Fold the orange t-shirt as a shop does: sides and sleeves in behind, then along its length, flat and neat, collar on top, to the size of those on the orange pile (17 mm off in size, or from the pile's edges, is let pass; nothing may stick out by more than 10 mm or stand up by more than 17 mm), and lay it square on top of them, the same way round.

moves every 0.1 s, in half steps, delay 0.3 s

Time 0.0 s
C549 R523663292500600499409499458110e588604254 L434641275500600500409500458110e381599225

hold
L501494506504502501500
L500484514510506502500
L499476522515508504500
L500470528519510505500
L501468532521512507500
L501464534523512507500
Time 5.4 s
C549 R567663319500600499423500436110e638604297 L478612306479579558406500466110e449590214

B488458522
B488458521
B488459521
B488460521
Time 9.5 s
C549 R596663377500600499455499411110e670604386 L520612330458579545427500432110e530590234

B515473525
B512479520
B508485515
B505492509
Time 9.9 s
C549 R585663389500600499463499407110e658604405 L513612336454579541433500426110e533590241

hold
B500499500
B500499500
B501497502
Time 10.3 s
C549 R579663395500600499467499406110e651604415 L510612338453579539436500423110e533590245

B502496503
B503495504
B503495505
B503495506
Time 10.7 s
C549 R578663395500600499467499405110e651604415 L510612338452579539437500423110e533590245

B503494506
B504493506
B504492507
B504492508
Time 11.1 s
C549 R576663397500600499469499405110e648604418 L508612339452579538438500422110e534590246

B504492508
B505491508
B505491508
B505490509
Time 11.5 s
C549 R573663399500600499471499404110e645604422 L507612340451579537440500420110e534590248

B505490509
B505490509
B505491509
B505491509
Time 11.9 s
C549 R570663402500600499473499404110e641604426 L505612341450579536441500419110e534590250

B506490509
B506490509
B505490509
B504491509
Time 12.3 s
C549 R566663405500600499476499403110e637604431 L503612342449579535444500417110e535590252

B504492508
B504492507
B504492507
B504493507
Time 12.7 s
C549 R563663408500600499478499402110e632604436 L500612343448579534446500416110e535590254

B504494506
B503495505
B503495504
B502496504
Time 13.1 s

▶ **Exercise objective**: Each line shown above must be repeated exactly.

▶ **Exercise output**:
Fold the orange t-shirt as a shop does: sides and sleeves in behind, then along its length, flat and neat, collar on top, to the size of those on the orange pile (17 mm off in size, or from the pile's edges, is let pass; nothing may stick out by more than 10 mm or stand up by more than 17 mm), and lay it square on top of them, the same way round.

moves every 0.1 s, in half steps, delay 0.3 s

Time 0.0 s
C549 R523663292500600499409499458110e588604254 L434641275500600500409500458110e381599225

hold
L501494506504502501500
L500484514510506502500
L499476522515508504500
L500470528519510505500
L501468532521512507500
L501464534523512507500
Time 5.4 s
C549 R567663319500600499423500436110e638604297 L478612306479579558406500466110e449590214

B488458522
B488458521
B488459521
B488460521
Time 9.5 s
C549 R596663377500600499455499411110e670604386 L520612330458579545427500432110e530590234

B515473525
B512479520
B508485515
B505492509
Time 9.9 s
C549 R585663389500600499463499407110e658604405 L513612336454579541433500426110e533590241

hold
B500499500
B500499500
B501497502
Time 10.3 s
C549 R579663395500600499467499406110e651604415 L510612338453579539436500423110e533590245

B502496503
B503495504
B503495505
B503495506
Time 10.7 s
C549 R578663395500600499467499405110e651604415 L510612338452579539437500423110e533590245

B503494506
B504493506
B504492507
B504492508
Time 11.1 s
C549 R576663397500600499469499405110e648604418 L508612339452579538438500422110e534590246

B504492508
B505491508
B505491508
B505490509
Time 11.5 s
C549 R573663399500600499471499404110e645604422 L507612340451579537440500420110e534590248

B505490509
B505490509
B505491509
B505491509
Time 11.9 s
C549 R570663402500600499473499404110e641604426 L505612341450579536441500419110e534590250

B506490509
B506490509
B505490509
B504491509
Time 12.3 s
C549 R566663405500600499476499403110e637604431 L503612342449579535444500417110e535590252

B504492508
B504492507
B504492507
B504493507
Time 12.7 s
C549 R563663408500600499478499402110e632604436 L500612343448579534446500416110e535590254

B504494506
B503495505
B503495504
B502496504
Time 13.1 s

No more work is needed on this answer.